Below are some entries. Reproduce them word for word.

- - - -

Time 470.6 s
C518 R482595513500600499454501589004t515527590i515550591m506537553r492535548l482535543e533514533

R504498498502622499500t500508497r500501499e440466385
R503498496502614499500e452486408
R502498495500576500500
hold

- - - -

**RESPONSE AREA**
Time 470.6 s
C518 R482595513500600499454501589004t515527590i515550591m506537553r492535548l482535543e533514533

R504498498502622499500t500508497r500501499e440466385
R503498496502614499500e452486408
R502498495500576500500
hold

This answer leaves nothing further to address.